Ohne Zweifel, einer der Megatrends der vergangenen 20 Jahre war und ist die Globalisierung. Auch im «KMU-Magazin» wird der Thematik seit vielen Jahren der gebührende Platz eingeräumt. Waren es am Anfang insbesondere die grossen Unternehmen, die sich der Internationalisierung stellen, sind nunmehr die mittelständischen Unternehmen in den Fokus des «Going International» gerückt. Mit den sogenannten «Born Globals», also jungen Unternehmen, die bereits früh, meist unmittelbar nach ihrem Marktstart, auf die internationale Ausrichtung setzen, wird ein neues Forschungsfeld eröffnet. Damit ist die Entwicklung aber noch lange nicht abgeschlossen. Die fortschreitende Digitalisierung lässt die Märkte zusammenrücken, und auch Klein- und Kleinstunternehmen – also nunmehr das gesamte Spektrum der KMU – sehen sich mit dem unausweichlichen Trend der Globalisierung konfrontiert.
Nachzügler der Internationalisierung
Wie gehen die «Nachzügler» mit der Situation um? Die KMU-Internationalisierung ist ein aufwendiger und risikoreicher Prozess, geprägt von unvorhergesehenen Herausforderungen und unsicheren Erfolgsaussichten. Vermeintlich scheint die Aufgabe für diese KMU leicht lösbar zu sein, müssen sie doch scheinbar nur die Vorreiter der Globalisierung kopieren. Doch gerade die kontinuierliche Digitalisierung der Wirtschaft macht die scheinbar so einfache Internationalisierungsrechnung, dass im Ausland die Produktionskosten tiefer und das Wachstum höher sind, nicht mehr so eindeutig. Zudem zeigen Stimmungsumfragen, nicht nur in der Schweiz, sondern weltweit, dass von Internationalisierungseuphorie bei den KMU wenig zu spüren ist.
Dabei ist der Credit Suisse-Studie «Erfolgsfaktoren für KMU 2015» zufolge eine schleichende, stetige Verschlechterung der Bewertung des Standorts Schweiz durch KMU zu beobachten. Obgleich dieser Einschätzung verbleiben die Schweizerbruttoinlandsinvestitionen mit jährlich zirka 150 Milliarden CHF auf erfreulich hohem Niveau. Wobei erstaunt, dass nur sechs Prozent der befragten KMU angaben, im Zeitraum 2009 bis 2014 Investitionen im Ausland getätigt zu haben. Trotz Frankenstärke und abnehmender Standortqualität nehmen Auslandsinvestitionen also kaum Fahrt auf.

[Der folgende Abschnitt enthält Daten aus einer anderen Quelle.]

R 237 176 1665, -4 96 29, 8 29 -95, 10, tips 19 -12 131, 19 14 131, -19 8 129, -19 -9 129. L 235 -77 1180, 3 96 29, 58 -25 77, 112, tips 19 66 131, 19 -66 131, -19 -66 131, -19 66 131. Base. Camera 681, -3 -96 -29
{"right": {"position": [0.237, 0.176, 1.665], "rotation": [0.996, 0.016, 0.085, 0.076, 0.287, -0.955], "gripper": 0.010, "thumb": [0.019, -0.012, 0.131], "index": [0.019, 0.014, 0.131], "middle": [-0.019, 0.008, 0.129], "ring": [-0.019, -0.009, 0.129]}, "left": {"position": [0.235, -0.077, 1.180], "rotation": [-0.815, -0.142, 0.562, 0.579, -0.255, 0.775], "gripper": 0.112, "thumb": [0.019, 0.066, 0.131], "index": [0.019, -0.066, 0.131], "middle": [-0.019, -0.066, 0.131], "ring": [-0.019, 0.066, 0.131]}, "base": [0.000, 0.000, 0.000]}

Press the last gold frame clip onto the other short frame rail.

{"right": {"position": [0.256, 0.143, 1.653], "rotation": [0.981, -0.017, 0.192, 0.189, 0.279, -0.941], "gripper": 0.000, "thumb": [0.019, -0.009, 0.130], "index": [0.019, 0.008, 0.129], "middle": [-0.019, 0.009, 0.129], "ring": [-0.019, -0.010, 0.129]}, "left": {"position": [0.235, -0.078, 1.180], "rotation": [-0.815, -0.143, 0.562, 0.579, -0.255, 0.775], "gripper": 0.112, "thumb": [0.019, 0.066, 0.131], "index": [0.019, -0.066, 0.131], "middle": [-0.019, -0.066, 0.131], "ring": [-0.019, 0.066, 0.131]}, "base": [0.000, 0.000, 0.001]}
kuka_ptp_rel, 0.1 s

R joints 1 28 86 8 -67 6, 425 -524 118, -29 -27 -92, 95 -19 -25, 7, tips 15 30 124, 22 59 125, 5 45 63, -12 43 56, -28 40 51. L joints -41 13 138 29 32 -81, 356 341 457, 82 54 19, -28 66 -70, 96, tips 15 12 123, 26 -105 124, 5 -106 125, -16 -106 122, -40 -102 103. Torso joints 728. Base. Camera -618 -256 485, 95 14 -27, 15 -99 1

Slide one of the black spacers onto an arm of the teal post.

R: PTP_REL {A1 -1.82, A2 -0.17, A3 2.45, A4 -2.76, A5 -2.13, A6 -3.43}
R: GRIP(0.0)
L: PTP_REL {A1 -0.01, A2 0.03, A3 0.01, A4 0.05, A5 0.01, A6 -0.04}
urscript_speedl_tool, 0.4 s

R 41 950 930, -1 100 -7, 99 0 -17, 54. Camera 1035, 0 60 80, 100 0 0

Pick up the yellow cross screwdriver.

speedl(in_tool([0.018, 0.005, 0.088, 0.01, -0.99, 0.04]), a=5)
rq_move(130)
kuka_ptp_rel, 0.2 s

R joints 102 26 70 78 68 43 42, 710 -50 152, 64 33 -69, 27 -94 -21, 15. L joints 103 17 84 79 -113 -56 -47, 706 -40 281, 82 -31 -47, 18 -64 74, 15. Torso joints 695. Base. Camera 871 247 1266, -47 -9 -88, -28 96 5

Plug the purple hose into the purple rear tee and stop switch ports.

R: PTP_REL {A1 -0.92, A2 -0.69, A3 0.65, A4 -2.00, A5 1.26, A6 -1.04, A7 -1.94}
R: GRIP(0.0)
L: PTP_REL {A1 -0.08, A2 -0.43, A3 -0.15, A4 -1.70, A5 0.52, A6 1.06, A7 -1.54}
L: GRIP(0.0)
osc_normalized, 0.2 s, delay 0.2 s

KMU: Internationalisierung ist mehr als Copy-Paste
Eine Umfrage der Hochschule Luzern – Wirtschaft zur KMU Internationalisierung bringt vielleicht etwas Licht ins Dunkel und erklärt, warum KMU in ihrer Internationalisierung so zögerlich wirken. Viele der Befragten gaben an, dass ihre Internationalisierung eher von Gelegenheiten und Zufällen geprägt, denn Ergebnis strategischer Planung sei. Und in der Tat fehlen vielen, gerade kleinen KMU sowohl die notwendigen Erfahrungen als auch die Ressourcen, um es ihren Vorgängern gleichzutun. Vielschichtige Internationalisierungsentscheidungen erfordern von KMU-Leadern viel Mut, Selbstsicherheit und das Vertrauen in die eigenen Fähigkeiten und Kompetenzen.

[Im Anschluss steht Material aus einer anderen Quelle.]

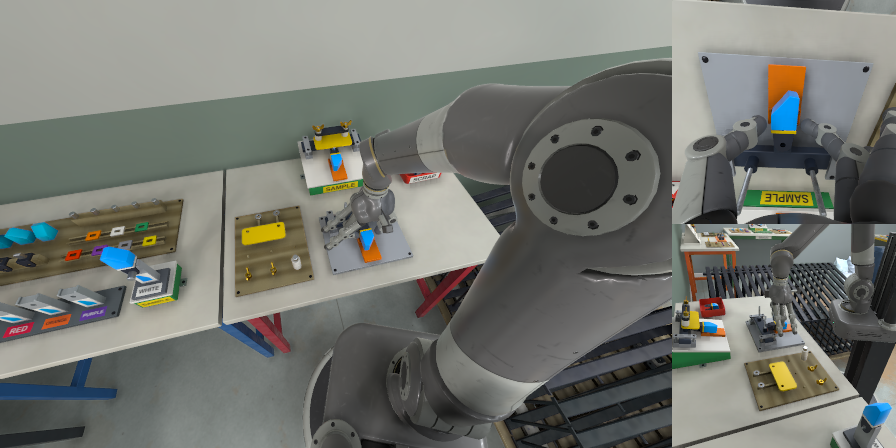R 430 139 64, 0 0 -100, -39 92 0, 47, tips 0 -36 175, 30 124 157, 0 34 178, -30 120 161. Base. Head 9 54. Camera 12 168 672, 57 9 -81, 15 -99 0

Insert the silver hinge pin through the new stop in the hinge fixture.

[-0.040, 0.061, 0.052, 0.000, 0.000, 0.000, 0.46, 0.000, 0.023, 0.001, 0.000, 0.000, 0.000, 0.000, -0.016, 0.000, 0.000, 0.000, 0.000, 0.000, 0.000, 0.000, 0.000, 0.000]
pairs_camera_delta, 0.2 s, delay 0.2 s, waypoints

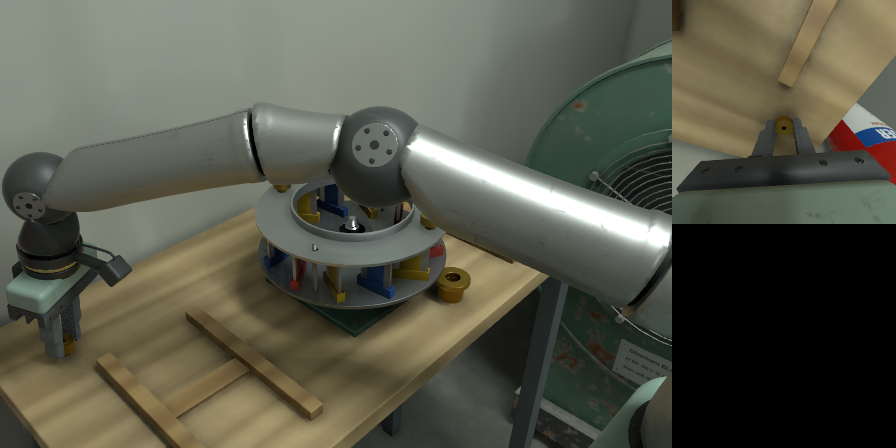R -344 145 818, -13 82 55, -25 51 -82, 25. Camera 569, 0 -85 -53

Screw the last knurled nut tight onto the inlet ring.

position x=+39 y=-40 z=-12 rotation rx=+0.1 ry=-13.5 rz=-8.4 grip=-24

Während Grossunternehmen für Internationalisierungsentscheide auf Expertenabteilungen und Beratungsunternehmen zurückgreifen und sich absichern, sehen sich die Entscheidungsträger in KMU diesbezüglich mit einer überwältigenden Fülle von, aber zugleich auch einem Mangel an Informationen und konkurrierenden Zielen konfrontiert. Hilfe holen sich die Internationalisierungsentscheider in ihren sozialen Netzwerken und bei befreundeten Unternehmen. Wenig Vertrauen schenken die Nachzügler den hiesigen Beratungen. Die Internationalisierungskonzepte – meist länderspezifische Listen mit den Dos and Don’ts – werden als wenig hilfreich oder schlicht als nicht KMU-tauglich angesehen.